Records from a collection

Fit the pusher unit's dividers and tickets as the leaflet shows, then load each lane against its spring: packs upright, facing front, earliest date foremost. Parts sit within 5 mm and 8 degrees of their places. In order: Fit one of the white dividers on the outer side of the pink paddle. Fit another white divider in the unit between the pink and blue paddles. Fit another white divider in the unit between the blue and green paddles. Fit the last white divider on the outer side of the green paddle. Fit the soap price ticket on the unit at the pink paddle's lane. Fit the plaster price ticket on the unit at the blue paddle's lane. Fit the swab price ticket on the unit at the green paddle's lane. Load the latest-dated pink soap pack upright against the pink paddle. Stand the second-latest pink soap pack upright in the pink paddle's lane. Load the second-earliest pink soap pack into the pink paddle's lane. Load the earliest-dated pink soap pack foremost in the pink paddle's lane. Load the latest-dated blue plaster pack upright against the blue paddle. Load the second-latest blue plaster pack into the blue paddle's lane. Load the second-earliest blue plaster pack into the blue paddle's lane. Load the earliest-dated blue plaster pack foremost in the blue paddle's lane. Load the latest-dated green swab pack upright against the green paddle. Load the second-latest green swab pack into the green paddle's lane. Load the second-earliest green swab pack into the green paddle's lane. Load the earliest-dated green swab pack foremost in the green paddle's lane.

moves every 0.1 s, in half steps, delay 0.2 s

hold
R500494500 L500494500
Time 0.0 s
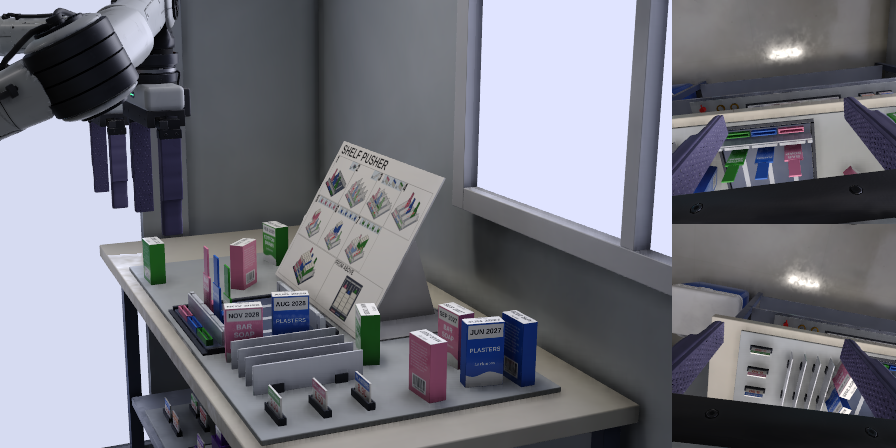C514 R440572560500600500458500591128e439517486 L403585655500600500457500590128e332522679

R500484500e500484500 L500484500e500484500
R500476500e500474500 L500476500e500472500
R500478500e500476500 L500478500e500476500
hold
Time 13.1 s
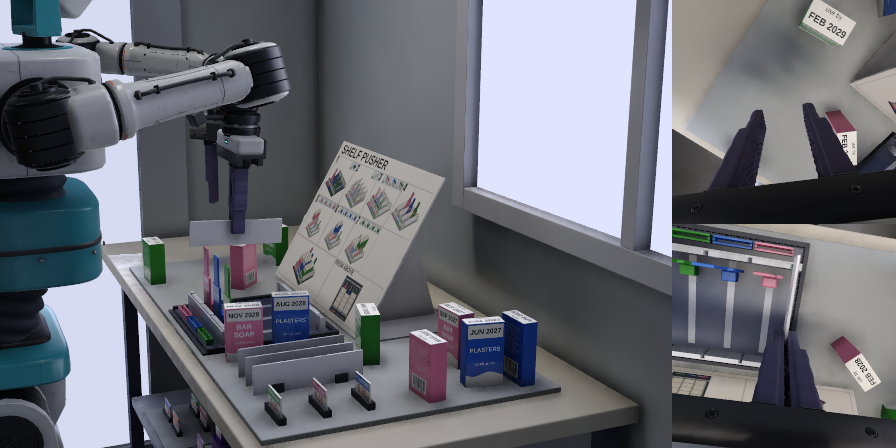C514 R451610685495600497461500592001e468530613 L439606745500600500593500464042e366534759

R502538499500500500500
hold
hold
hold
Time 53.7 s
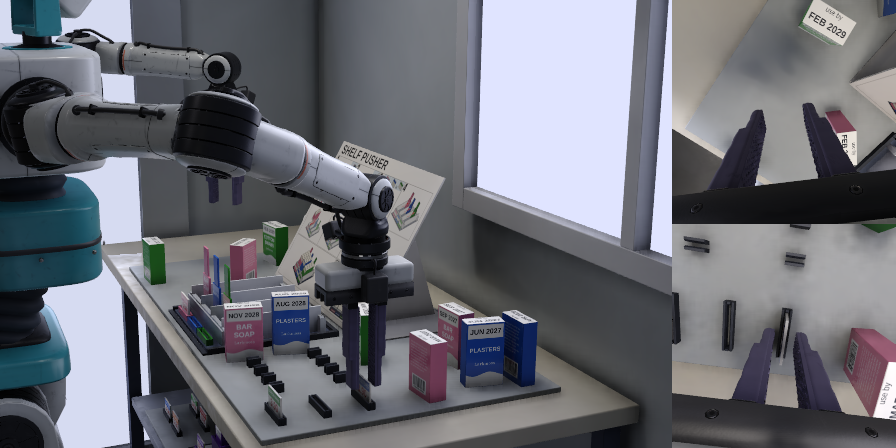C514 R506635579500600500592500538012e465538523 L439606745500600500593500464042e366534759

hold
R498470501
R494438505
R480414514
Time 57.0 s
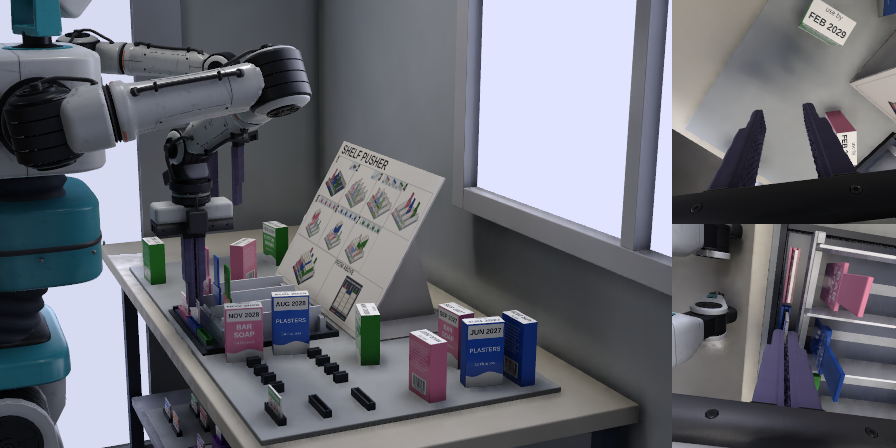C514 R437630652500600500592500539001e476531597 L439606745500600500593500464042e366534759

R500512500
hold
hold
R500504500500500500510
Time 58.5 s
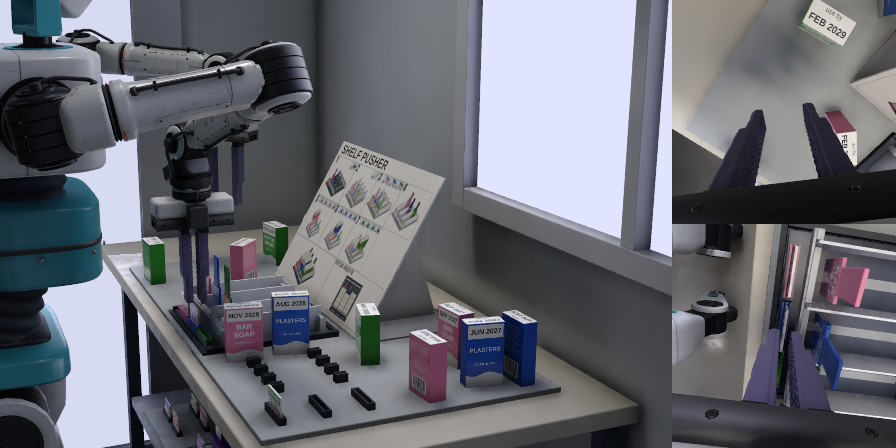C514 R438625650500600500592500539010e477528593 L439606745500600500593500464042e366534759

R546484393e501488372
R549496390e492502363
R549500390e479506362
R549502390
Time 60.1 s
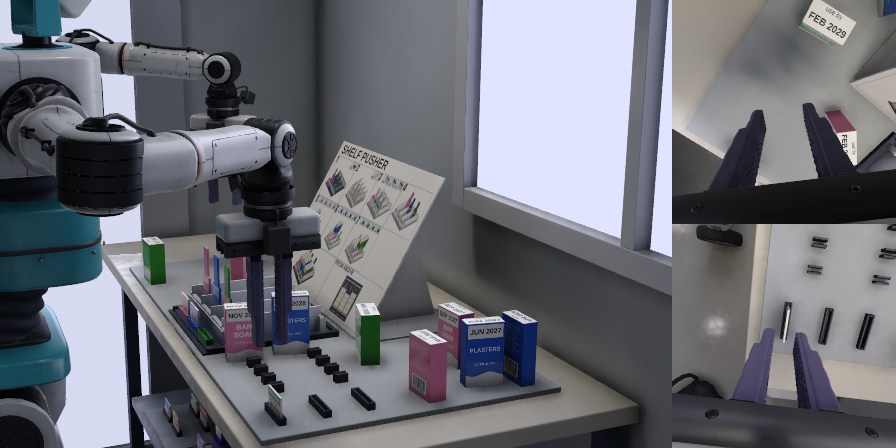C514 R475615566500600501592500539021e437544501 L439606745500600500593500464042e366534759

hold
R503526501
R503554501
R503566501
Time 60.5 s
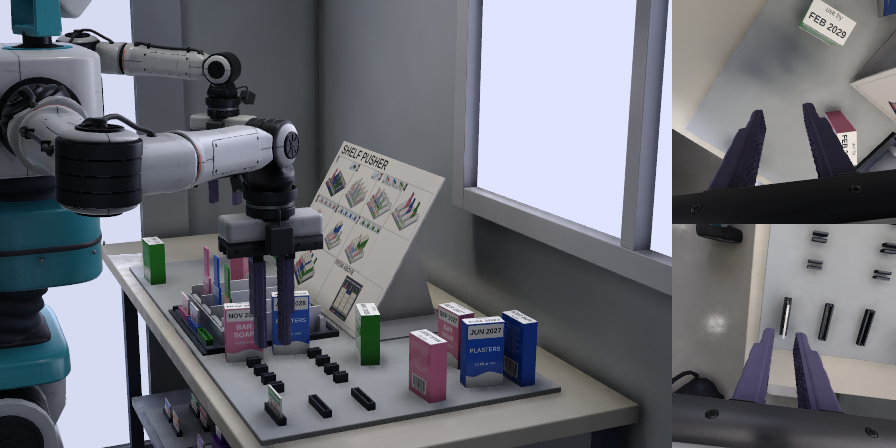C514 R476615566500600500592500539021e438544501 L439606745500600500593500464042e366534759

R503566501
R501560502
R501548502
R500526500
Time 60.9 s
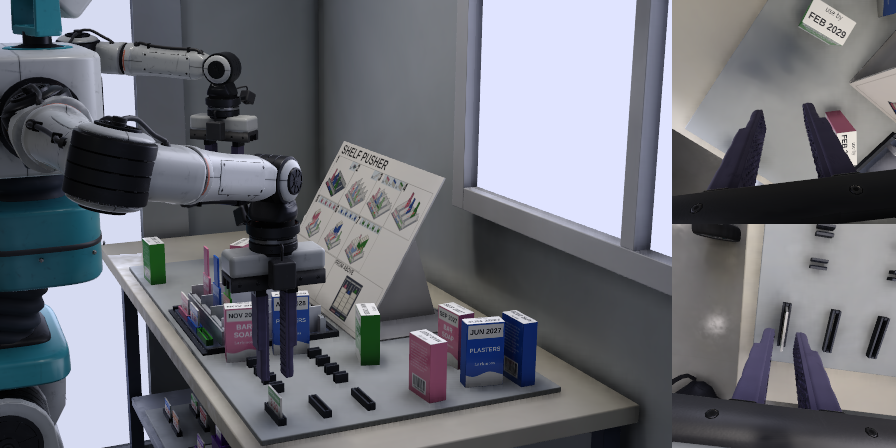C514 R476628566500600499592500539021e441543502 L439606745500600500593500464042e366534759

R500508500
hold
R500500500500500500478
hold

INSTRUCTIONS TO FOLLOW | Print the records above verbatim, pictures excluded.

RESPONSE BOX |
Fit the pusher unit's dividers and tickets as the leaflet shows, then load each lane against its spring: packs upright, facing front, earliest date foremost. Parts sit within 5 mm and 8 degrees of their places. In order: Fit one of the white dividers on the outer side of the pink paddle. Fit another white divider in the unit between the pink and blue paddles. Fit another white divider in the unit between the blue and green paddles. Fit the last white divider on the outer side of the green paddle. Fit the soap price ticket on the unit at the pink paddle's lane. Fit the plaster price ticket on the unit at the blue paddle's lane. Fit the swab price ticket on the unit at the green paddle's lane. Load the latest-dated pink soap pack upright against the pink paddle. Stand the second-latest pink soap pack upright in the pink paddle's lane. Load the second-earliest pink soap pack into the pink paddle's lane. Load the earliest-dated pink soap pack foremost in the pink paddle's lane. Load the latest-dated blue plaster pack upright against the blue paddle. Load the second-latest blue plaster pack into the blue paddle's lane. Load the second-earliest blue plaster pack into the blue paddle's lane. Load the earliest-dated blue plaster pack foremost in the blue paddle's lane. Load the latest-dated green swab pack upright against the green paddle. Load the second-latest green swab pack into the green paddle's lane. Load the second-earliest green swab pack into the green paddle's lane. Load the earliest-dated green swab pack foremost in the green paddle's lane.

moves every 0.1 s, in half steps, delay 0.2 s

hold
R500494500 L500494500
Time 0.0 s
C514 R440572560500600500458500591128e439517486 L403585655500600500457500590128e332522679

R500484500e500484500 L500484500e500484500
R500476500e500474500 L500476500e500472500
R500478500e500476500 L500478500e500476500
hold
Time 13.1 s
C514 R451610685495600497461500592001e468530613 L439606745500600500593500464042e366534759

R502538499500500500500
hold
hold
hold
Time 53.7 s
C514 R506635579500600500592500538012e465538523 L439606745500600500593500464042e366534759

hold
R498470501
R494438505
R480414514
Time 57.0 s
C514 R437630652500600500592500539001e476531597 L439606745500600500593500464042e366534759

R500512500
hold
hold
R500504500500500500510
Time 58.5 s
C514 R438625650500600500592500539010e477528593 L439606745500600500593500464042e366534759

R546484393e501488372
R549496390e492502363
R549500390e479506362
R549502390
Time 60.1 s
C514 R475615566500600501592500539021e437544501 L439606745500600500593500464042e366534759

hold
R503526501
R503554501
R503566501
Time 60.5 s
C514 R476615566500600500592500539021e438544501 L439606745500600500593500464042e366534759

R503566501
R501560502
R501548502
R500526500
Time 60.9 s
C514 R476628566500600499592500539021e441543502 L439606745500600500593500464042e366534759

R500508500
hold
R500500500500500500478
hold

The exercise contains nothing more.